ABIOTISCHE AANTASTINGEN: KALIUMGEBREK
Symptomen:
Beginnende kaliumgebreksverschijnselen uiten zich doorgaans als een tussennervige vergeling, soms met een roze tot paarsachtige tint. Soms is dit beperkt tot het hoger in de kroon aanwezige blad of het blad van de jonge scheuten. Bij matig kaliumgebrek heeft het gehele blad een gelige kleur, soms met een paarsachtige tint.
Bij matig tot zwaar kaliumgebrek vertonen de bladeren tevens onregelmatige bladrandnecrose en necrotische kringen in het tussennervig bladweefsel. Dit wordt doorgaans voorafgegaan door chloroseverschijnselen die, afhankelijk van de boomsoort, paars tot paarsbruin van kleur kunnen zijn. Het blad is doorgaans kleiner dan normaal. De jaarlijkse takscheutvorming is gering tot zeer gering.

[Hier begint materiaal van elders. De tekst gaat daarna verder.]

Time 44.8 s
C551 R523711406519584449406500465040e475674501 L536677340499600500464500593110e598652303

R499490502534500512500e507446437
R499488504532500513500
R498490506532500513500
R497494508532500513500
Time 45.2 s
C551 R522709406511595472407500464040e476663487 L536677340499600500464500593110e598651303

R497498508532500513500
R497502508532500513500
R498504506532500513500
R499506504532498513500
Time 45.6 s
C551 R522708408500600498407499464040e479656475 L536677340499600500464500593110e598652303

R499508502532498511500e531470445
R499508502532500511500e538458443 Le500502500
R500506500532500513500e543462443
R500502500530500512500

Soms ontstaan na enige tijd heksenbezemachtige structuren in de periferie van de kroon.
Bij naaldbomen uit kaliumgebrek zich doorgaans als een vergeling van de naalduiteinden die geleidelijk overgaat in de nog groene naaldbasis. Dit is het duidelijkst waarneembaar in het begin van het voorjaar. Bij zwaar kaliumgebrek vergelen de gehele naalden, met name die aan het einde van de scheuten. Bij bomen met naalden in groepen (o.a. lariks) verkleuren vooral de naalden op de kortloten.

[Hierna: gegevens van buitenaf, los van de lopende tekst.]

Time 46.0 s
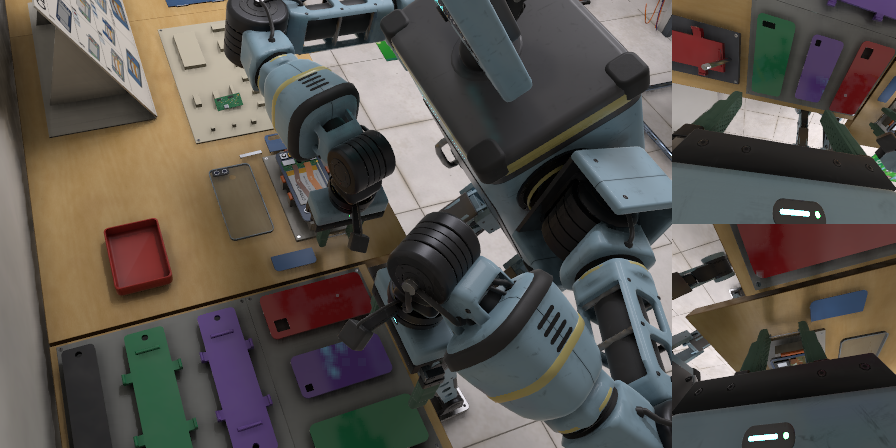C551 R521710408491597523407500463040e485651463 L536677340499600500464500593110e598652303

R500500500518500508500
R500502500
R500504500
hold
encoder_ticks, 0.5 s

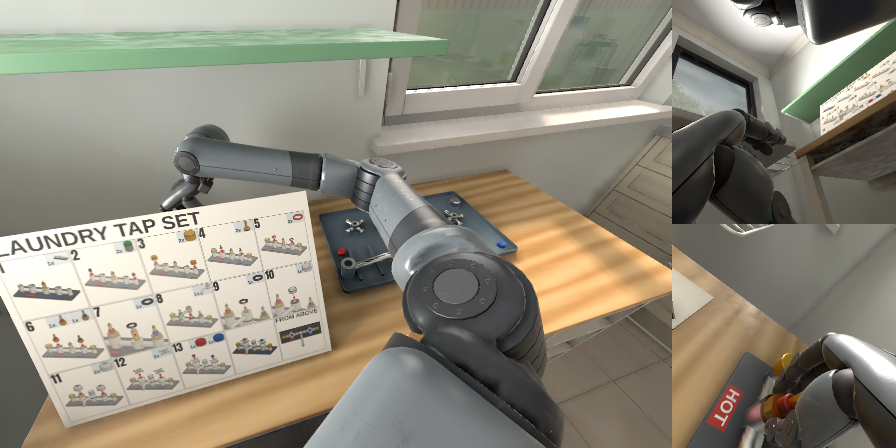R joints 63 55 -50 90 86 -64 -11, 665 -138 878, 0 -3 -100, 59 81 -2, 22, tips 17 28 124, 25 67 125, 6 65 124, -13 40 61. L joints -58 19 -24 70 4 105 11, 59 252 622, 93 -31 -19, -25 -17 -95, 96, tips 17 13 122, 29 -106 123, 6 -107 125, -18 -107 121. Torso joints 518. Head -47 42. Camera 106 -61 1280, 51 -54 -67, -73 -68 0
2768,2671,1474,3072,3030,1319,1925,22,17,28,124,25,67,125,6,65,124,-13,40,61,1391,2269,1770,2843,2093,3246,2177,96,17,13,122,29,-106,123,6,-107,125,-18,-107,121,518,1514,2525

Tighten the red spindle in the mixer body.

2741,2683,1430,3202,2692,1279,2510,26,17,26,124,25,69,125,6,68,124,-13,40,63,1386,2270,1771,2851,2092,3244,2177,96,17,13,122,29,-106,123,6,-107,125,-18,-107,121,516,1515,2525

Mogelijke verwarring met andere aantastingen:
– Chloridenschade (zoutschade);
– Magnesiumgebrek (bij lichte gebreksverschijnselen);
– Droogteschade;
– Diverse bladvlekkenziektes (o.a. Sharka).
Schade:
Chronisch kaliumgebrek heeft een negatieve invloed op de twijglengtevorming en leidt tot (aanmerkelijke) groeivertraging. Tevens verhoogt het de gevoeligheid voor vorst en droogte van de bomen.
Voorwaarden voor het optreden van de aantasting:
Kaliumgebrek kan ontstaan door een onvoldoende aanwezigheid van opneembaar kalium in de bodem (bijvoorbeeld op armere zandgronden, of de zure venige gronden) of een onvoldoende opneembaarheid van aanwezig kalium als gevolg van kaliumfixatie (op bepaalde kleigronden) of als gevolg van een te laag gehalte aan bodemzuurstof (bijvoorbeeld door waterstagnatie, aardgasschade of de aanwezigheid van gesloten verhardingen). Op kalkrijke gronden is de kans op het optreden van kaliumgebrek als regel wat hoger dan op de niet kalkrijke gronden.
Diagnose:
Aan de hand van een chemische bladanalyse. Hieruit kan worden afgeleid of het kaliumgehalte in het blad in absolute zin voldoende is of te laag. Bij naaldboomsoorten ligt de ondergrens tussen 4 á 5 g K (als element) per kg droge stof en bij loofbomen tussen 3,5 en 8, afhankelijk van de boomsoort. Eveneens dient de K/Ca verhouding in het blad groter te zijn dan 1. Ligt deze tussen in 0,5 en 1, dan is er kans op relatief K-gebrek; is de verhouding < 0,5 dan is sprake van relatief K-gebrek. Daarnaast is ook de verhouding met het in het blad aanwezige stikstof van belang. Bij een N/K-verhouding > 4 kan relatief K-gebrek optreden.
Bestrijding:
Kaliumgebrek kan doorgaans door bemesting met een kaliummeststof worden opgeheven, op voorwaarde dat de bodemluchthuishouding in orde is. Is dat niet het geval, dan zal dit allereerst op orde moeten worden gebracht.
De dosering dient te zijn afgestemd op de chemische bodemsituatie (c.q. de hoeveelheid opneembaar kalium die reeds in de bodem aanwezig is). Als ruwe indicatie bij een bodemchemische analyse geldt voor de lichtere gronden voor het niveau waarbij K-gebrek kan optreden een gehalte van minder dan 5 á 10 mg K 20 / 100 g droge grond (al naar gelang het kleigehalte; naarmate dat hoger is moet ook het gehalte aan K hoger zijn) en voor de zwaardere gronden een gehalte van minder dan 10 á 15.
Een hoger gehalte, c.q. mestgift kan nodig zijn in situaties waar sprake is van kaliumfixatie of de aanwezigheid van een bodemvegetatie met kalium-concurrerende soorten (o.a. grassen). Een dichte grasvegetatie boven de wortelprojectie kan desgewenst worden verwijderd.